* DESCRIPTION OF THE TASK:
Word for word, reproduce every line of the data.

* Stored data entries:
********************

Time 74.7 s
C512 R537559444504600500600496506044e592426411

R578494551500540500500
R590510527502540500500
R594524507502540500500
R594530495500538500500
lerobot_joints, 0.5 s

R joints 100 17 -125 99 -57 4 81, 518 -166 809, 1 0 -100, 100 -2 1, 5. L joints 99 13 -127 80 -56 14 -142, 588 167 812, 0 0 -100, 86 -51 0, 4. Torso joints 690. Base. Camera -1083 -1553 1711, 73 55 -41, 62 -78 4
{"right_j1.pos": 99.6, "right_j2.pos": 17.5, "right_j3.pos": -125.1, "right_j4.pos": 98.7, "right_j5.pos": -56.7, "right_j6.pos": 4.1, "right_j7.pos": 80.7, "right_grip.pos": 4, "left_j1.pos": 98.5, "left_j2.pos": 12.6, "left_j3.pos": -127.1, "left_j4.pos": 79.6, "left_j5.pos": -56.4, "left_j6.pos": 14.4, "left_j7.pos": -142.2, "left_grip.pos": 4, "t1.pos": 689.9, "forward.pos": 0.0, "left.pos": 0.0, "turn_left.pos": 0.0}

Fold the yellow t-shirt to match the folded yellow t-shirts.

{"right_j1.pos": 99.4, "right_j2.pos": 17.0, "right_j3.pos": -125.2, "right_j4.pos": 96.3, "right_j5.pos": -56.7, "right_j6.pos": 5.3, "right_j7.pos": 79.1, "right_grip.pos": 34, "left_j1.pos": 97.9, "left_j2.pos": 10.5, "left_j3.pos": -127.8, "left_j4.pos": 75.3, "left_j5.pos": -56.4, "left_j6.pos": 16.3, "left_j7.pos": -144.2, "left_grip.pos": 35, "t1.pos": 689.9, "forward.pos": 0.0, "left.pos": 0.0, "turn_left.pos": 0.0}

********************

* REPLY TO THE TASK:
Time 74.7 s
C512 R537559444504600500600496506044e592426411

R578494551500540500500
R590510527502540500500
R594524507502540500500
R594530495500538500500
lerobot_joints, 0.5 s

R joints 100 17 -125 99 -57 4 81, 518 -166 809, 1 0 -100, 100 -2 1, 5. L joints 99 13 -127 80 -56 14 -142, 588 167 812, 0 0 -100, 86 -51 0, 4. Torso joints 690. Base. Camera -1083 -1553 1711, 73 55 -41, 62 -78 4
{"right_j1.pos": 99.6, "right_j2.pos": 17.5, "right_j3.pos": -125.1, "right_j4.pos": 98.7, "right_j5.pos": -56.7, "right_j6.pos": 4.1, "right_j7.pos": 80.7, "right_grip.pos": 4, "left_j1.pos": 98.5, "left_j2.pos": 12.6, "left_j3.pos": -127.1, "left_j4.pos": 79.6, "left_j5.pos": -56.4, "left_j6.pos": 14.4, "left_j7.pos": -142.2, "left_grip.pos": 4, "t1.pos": 689.9, "forward.pos": 0.0, "left.pos": 0.0, "turn_left.pos": 0.0}

Fold the yellow t-shirt to match the folded yellow t-shirts.

{"right_j1.pos": 99.4, "right_j2.pos": 17.0, "right_j3.pos": -125.2, "right_j4.pos": 96.3, "right_j5.pos": -56.7, "right_j6.pos": 5.3, "right_j7.pos": 79.1, "right_grip.pos": 34, "left_j1.pos": 97.9, "left_j2.pos": 10.5, "left_j3.pos": -127.8, "left_j4.pos": 75.3, "left_j5.pos": -56.4, "left_j6.pos": 16.3, "left_j7.pos": -144.2, "left_grip.pos": 35, "t1.pos": 689.9, "forward.pos": 0.0, "left.pos": 0.0, "turn_left.pos": 0.0}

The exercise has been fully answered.